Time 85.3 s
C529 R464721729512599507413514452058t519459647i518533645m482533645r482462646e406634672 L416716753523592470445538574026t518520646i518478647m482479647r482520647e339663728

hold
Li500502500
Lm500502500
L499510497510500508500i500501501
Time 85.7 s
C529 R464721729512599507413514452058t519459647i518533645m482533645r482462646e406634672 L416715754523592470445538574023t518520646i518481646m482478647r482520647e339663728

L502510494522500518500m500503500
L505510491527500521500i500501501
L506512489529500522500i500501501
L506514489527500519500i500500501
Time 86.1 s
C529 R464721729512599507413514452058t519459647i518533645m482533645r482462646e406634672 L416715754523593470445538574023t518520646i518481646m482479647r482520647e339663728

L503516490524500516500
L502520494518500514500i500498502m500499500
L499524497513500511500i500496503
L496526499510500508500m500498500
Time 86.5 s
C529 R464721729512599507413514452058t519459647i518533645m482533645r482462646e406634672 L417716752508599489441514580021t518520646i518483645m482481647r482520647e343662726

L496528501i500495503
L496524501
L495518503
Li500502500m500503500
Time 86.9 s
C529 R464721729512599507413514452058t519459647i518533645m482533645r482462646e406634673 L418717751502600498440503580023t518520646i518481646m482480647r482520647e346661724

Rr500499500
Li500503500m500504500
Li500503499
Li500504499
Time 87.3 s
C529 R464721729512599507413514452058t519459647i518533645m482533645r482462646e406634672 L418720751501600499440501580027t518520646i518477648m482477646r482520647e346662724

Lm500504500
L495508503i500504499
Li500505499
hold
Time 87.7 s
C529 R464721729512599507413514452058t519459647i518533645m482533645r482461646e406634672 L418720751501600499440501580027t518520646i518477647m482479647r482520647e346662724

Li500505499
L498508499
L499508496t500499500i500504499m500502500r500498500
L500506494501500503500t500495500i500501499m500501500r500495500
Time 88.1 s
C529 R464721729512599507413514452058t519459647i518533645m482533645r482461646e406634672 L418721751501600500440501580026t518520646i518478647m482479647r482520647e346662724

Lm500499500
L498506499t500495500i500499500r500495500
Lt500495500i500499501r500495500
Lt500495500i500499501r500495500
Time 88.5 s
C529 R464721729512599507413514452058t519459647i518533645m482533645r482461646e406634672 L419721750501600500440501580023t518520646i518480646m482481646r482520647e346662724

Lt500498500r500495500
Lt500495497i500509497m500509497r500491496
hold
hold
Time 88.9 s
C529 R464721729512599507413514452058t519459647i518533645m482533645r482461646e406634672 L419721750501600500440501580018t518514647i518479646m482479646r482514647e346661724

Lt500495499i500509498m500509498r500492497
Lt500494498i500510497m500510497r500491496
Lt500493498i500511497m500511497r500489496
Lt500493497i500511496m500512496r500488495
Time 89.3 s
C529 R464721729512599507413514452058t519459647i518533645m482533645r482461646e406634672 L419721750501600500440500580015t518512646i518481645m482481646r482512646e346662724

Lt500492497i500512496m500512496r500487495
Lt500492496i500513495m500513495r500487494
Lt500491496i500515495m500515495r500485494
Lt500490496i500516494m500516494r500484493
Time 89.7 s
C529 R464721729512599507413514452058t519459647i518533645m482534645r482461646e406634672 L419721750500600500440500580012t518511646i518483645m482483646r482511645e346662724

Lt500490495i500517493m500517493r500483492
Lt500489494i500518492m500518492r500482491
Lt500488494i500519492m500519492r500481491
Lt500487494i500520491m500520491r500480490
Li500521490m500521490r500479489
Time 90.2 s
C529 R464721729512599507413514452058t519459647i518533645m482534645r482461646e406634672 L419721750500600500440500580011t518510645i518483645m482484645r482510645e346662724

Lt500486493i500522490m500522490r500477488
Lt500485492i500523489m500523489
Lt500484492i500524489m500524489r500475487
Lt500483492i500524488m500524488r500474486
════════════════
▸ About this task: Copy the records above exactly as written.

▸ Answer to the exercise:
Time 85.3 s
C529 R464721729512599507413514452058t519459647i518533645m482533645r482462646e406634672 L416716753523592470445538574026t518520646i518478647m482479647r482520647e339663728

hold
Li500502500
Lm500502500
L499510497510500508500i500501501
Time 85.7 s
C529 R464721729512599507413514452058t519459647i518533645m482533645r482462646e406634672 L416715754523592470445538574023t518520646i518481646m482478647r482520647e339663728

L502510494522500518500m500503500
L505510491527500521500i500501501
L506512489529500522500i500501501
L506514489527500519500i500500501
Time 86.1 s
C529 R464721729512599507413514452058t519459647i518533645m482533645r482462646e406634672 L416715754523593470445538574023t518520646i518481646m482479647r482520647e339663728

L503516490524500516500
L502520494518500514500i500498502m500499500
L499524497513500511500i500496503
L496526499510500508500m500498500
Time 86.5 s
C529 R464721729512599507413514452058t519459647i518533645m482533645r482462646e406634672 L417716752508599489441514580021t518520646i518483645m482481647r482520647e343662726

L496528501i500495503
L496524501
L495518503
Li500502500m500503500
Time 86.9 s
C529 R464721729512599507413514452058t519459647i518533645m482533645r482462646e406634673 L418717751502600498440503580023t518520646i518481646m482480647r482520647e346661724

Rr500499500
Li500503500m500504500
Li500503499
Li500504499
Time 87.3 s
C529 R464721729512599507413514452058t519459647i518533645m482533645r482462646e406634672 L418720751501600499440501580027t518520646i518477648m482477646r482520647e346662724

Lm500504500
L495508503i500504499
Li500505499
hold
Time 87.7 s
C529 R464721729512599507413514452058t519459647i518533645m482533645r482461646e406634672 L418720751501600499440501580027t518520646i518477647m482479647r482520647e346662724

Li500505499
L498508499
L499508496t500499500i500504499m500502500r500498500
L500506494501500503500t500495500i500501499m500501500r500495500
Time 88.1 s
C529 R464721729512599507413514452058t519459647i518533645m482533645r482461646e406634672 L418721751501600500440501580026t518520646i518478647m482479647r482520647e346662724

Lm500499500
L498506499t500495500i500499500r500495500
Lt500495500i500499501r500495500
Lt500495500i500499501r500495500
Time 88.5 s
C529 R464721729512599507413514452058t519459647i518533645m482533645r482461646e406634672 L419721750501600500440501580023t518520646i518480646m482481646r482520647e346662724

Lt500498500r500495500
Lt500495497i500509497m500509497r500491496
hold
hold
Time 88.9 s
C529 R464721729512599507413514452058t519459647i518533645m482533645r482461646e406634672 L419721750501600500440501580018t518514647i518479646m482479646r482514647e346661724

Lt500495499i500509498m500509498r500492497
Lt500494498i500510497m500510497r500491496
Lt500493498i500511497m500511497r500489496
Lt500493497i500511496m500512496r500488495
Time 89.3 s
C529 R464721729512599507413514452058t519459647i518533645m482533645r482461646e406634672 L419721750501600500440500580015t518512646i518481645m482481646r482512646e346662724

Lt500492497i500512496m500512496r500487495
Lt500492496i500513495m500513495r500487494
Lt500491496i500515495m500515495r500485494
Lt500490496i500516494m500516494r500484493
Time 89.7 s
C529 R464721729512599507413514452058t519459647i518533645m482534645r482461646e406634672 L419721750500600500440500580012t518511646i518483645m482483646r482511645e346662724

Lt500490495i500517493m500517493r500483492
Lt500489494i500518492m500518492r500482491
Lt500488494i500519492m500519492r500481491
Lt500487494i500520491m500520491r500480490
Li500521490m500521490r500479489
Time 90.2 s
C529 R464721729512599507413514452058t519459647i518533645m482534645r482461646e406634672 L419721750500600500440500580011t518510645i518483645m482484645r482510645e346662724

Lt500486493i500522490m500522490r500477488
Lt500485492i500523489m500523489
Lt500484492i500524489m500524489r500475487
Lt500483492i500524488m500524488r500474486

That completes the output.